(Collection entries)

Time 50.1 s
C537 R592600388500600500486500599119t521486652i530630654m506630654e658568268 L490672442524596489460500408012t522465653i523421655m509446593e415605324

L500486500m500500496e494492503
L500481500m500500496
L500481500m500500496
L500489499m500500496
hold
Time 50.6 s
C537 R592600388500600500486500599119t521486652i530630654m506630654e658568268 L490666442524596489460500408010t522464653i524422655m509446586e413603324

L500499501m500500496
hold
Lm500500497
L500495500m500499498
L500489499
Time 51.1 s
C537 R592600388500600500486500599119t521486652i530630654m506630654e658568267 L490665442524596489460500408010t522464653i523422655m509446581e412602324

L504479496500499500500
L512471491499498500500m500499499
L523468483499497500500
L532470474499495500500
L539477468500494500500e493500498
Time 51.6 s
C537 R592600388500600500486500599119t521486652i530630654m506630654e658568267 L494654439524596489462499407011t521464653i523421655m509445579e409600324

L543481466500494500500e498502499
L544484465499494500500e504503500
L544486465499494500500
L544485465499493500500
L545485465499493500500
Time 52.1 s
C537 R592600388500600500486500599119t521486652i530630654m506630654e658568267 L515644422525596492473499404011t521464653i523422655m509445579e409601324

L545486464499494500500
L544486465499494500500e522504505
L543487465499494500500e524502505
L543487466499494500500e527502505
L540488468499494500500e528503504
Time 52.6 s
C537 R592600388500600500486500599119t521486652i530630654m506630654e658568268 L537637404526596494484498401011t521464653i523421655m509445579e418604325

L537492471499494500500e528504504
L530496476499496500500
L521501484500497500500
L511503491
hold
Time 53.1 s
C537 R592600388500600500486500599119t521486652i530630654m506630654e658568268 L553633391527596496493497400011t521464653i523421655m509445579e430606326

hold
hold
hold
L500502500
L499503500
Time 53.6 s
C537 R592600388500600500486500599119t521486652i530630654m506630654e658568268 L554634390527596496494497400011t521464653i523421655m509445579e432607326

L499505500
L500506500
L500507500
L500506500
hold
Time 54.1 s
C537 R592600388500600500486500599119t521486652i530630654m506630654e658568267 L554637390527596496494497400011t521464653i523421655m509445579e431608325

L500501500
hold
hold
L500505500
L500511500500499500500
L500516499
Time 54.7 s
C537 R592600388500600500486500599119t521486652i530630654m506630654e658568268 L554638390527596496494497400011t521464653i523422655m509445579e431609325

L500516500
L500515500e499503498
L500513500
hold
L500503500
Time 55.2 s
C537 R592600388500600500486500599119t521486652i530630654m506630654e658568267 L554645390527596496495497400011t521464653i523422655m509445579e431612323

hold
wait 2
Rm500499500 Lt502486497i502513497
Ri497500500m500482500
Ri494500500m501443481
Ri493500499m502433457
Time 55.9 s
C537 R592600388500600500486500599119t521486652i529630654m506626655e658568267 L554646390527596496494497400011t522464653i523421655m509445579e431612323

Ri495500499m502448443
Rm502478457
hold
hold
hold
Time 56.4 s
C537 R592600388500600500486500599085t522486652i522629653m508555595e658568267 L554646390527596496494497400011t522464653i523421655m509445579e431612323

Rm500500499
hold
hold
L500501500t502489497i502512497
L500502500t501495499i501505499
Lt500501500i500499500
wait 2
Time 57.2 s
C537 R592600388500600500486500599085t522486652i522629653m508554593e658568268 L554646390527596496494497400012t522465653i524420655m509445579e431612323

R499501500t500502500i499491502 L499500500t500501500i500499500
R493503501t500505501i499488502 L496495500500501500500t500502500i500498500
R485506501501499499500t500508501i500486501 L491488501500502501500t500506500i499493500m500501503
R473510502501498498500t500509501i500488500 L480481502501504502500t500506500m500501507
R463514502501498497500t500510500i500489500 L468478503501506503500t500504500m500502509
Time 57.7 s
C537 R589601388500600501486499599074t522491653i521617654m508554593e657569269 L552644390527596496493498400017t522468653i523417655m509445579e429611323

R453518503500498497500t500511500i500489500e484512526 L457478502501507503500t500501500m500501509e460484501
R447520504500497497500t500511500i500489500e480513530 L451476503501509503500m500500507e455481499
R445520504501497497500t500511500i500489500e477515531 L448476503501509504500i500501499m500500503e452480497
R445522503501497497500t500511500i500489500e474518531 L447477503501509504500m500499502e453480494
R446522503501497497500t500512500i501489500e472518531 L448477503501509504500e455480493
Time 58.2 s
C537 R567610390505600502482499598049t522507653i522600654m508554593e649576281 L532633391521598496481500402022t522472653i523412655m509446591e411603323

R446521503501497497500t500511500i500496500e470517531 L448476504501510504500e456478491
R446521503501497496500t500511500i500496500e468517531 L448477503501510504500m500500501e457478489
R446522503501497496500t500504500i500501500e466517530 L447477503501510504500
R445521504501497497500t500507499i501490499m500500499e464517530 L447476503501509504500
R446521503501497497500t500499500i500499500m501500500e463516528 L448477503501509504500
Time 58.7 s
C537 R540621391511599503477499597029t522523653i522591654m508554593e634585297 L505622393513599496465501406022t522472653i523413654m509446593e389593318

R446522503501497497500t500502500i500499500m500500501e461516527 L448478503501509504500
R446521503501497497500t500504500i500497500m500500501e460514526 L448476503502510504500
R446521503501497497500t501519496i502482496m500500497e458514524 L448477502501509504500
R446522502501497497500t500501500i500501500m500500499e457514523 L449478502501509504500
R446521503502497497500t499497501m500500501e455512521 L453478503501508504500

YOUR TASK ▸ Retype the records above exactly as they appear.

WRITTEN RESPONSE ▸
Time 50.1 s
C537 R592600388500600500486500599119t521486652i530630654m506630654e658568268 L490672442524596489460500408012t522465653i523421655m509446593e415605324

L500486500m500500496e494492503
L500481500m500500496
L500481500m500500496
L500489499m500500496
hold
Time 50.6 s
C537 R592600388500600500486500599119t521486652i530630654m506630654e658568268 L490666442524596489460500408010t522464653i524422655m509446586e413603324

L500499501m500500496
hold
Lm500500497
L500495500m500499498
L500489499
Time 51.1 s
C537 R592600388500600500486500599119t521486652i530630654m506630654e658568267 L490665442524596489460500408010t522464653i523422655m509446581e412602324

L504479496500499500500
L512471491499498500500m500499499
L523468483499497500500
L532470474499495500500
L539477468500494500500e493500498
Time 51.6 s
C537 R592600388500600500486500599119t521486652i530630654m506630654e658568267 L494654439524596489462499407011t521464653i523421655m509445579e409600324

L543481466500494500500e498502499
L544484465499494500500e504503500
L544486465499494500500
L544485465499493500500
L545485465499493500500
Time 52.1 s
C537 R592600388500600500486500599119t521486652i530630654m506630654e658568267 L515644422525596492473499404011t521464653i523422655m509445579e409601324

L545486464499494500500
L544486465499494500500e522504505
L543487465499494500500e524502505
L543487466499494500500e527502505
L540488468499494500500e528503504
Time 52.6 s
C537 R592600388500600500486500599119t521486652i530630654m506630654e658568268 L537637404526596494484498401011t521464653i523421655m509445579e418604325

L537492471499494500500e528504504
L530496476499496500500
L521501484500497500500
L511503491
hold
Time 53.1 s
C537 R592600388500600500486500599119t521486652i530630654m506630654e658568268 L553633391527596496493497400011t521464653i523421655m509445579e430606326

hold
hold
hold
L500502500
L499503500
Time 53.6 s
C537 R592600388500600500486500599119t521486652i530630654m506630654e658568268 L554634390527596496494497400011t521464653i523421655m509445579e432607326

L499505500
L500506500
L500507500
L500506500
hold
Time 54.1 s
C537 R592600388500600500486500599119t521486652i530630654m506630654e658568267 L554637390527596496494497400011t521464653i523421655m509445579e431608325

L500501500
hold
hold
L500505500
L500511500500499500500
L500516499
Time 54.7 s
C537 R592600388500600500486500599119t521486652i530630654m506630654e658568268 L554638390527596496494497400011t521464653i523422655m509445579e431609325

L500516500
L500515500e499503498
L500513500
hold
L500503500
Time 55.2 s
C537 R592600388500600500486500599119t521486652i530630654m506630654e658568267 L554645390527596496495497400011t521464653i523422655m509445579e431612323

hold
wait 2
Rm500499500 Lt502486497i502513497
Ri497500500m500482500
Ri494500500m501443481
Ri493500499m502433457
Time 55.9 s
C537 R592600388500600500486500599119t521486652i529630654m506626655e658568267 L554646390527596496494497400011t522464653i523421655m509445579e431612323

Ri495500499m502448443
Rm502478457
hold
hold
hold
Time 56.4 s
C537 R592600388500600500486500599085t522486652i522629653m508555595e658568267 L554646390527596496494497400011t522464653i523421655m509445579e431612323

Rm500500499
hold
hold
L500501500t502489497i502512497
L500502500t501495499i501505499
Lt500501500i500499500
wait 2
Time 57.2 s
C537 R592600388500600500486500599085t522486652i522629653m508554593e658568268 L554646390527596496494497400012t522465653i524420655m509445579e431612323

R499501500t500502500i499491502 L499500500t500501500i500499500
R493503501t500505501i499488502 L496495500500501500500t500502500i500498500
R485506501501499499500t500508501i500486501 L491488501500502501500t500506500i499493500m500501503
R473510502501498498500t500509501i500488500 L480481502501504502500t500506500m500501507
R463514502501498497500t500510500i500489500 L468478503501506503500t500504500m500502509
Time 57.7 s
C537 R589601388500600501486499599074t522491653i521617654m508554593e657569269 L552644390527596496493498400017t522468653i523417655m509445579e429611323

R453518503500498497500t500511500i500489500e484512526 L457478502501507503500t500501500m500501509e460484501
R447520504500497497500t500511500i500489500e480513530 L451476503501509503500m500500507e455481499
R445520504501497497500t500511500i500489500e477515531 L448476503501509504500i500501499m500500503e452480497
R445522503501497497500t500511500i500489500e474518531 L447477503501509504500m500499502e453480494
R446522503501497497500t500512500i501489500e472518531 L448477503501509504500e455480493
Time 58.2 s
C537 R567610390505600502482499598049t522507653i522600654m508554593e649576281 L532633391521598496481500402022t522472653i523412655m509446591e411603323

R446521503501497497500t500511500i500496500e470517531 L448476504501510504500e456478491
R446521503501497496500t500511500i500496500e468517531 L448477503501510504500m500500501e457478489
R446522503501497496500t500504500i500501500e466517530 L447477503501510504500
R445521504501497497500t500507499i501490499m500500499e464517530 L447476503501509504500
R446521503501497497500t500499500i500499500m501500500e463516528 L448477503501509504500
Time 58.7 s
C537 R540621391511599503477499597029t522523653i522591654m508554593e634585297 L505622393513599496465501406022t522472653i523413654m509446593e389593318

R446522503501497497500t500502500i500499500m500500501e461516527 L448478503501509504500
R446521503501497497500t500504500i500497500m500500501e460514526 L448476503502510504500
R446521503501497497500t501519496i502482496m500500497e458514524 L448477502501509504500
R446522502501497497500t500501500i500501500m500500499e457514523 L449478502501509504500
R446521503502497497500t499497501m500500501e455512521 L453478503501508504500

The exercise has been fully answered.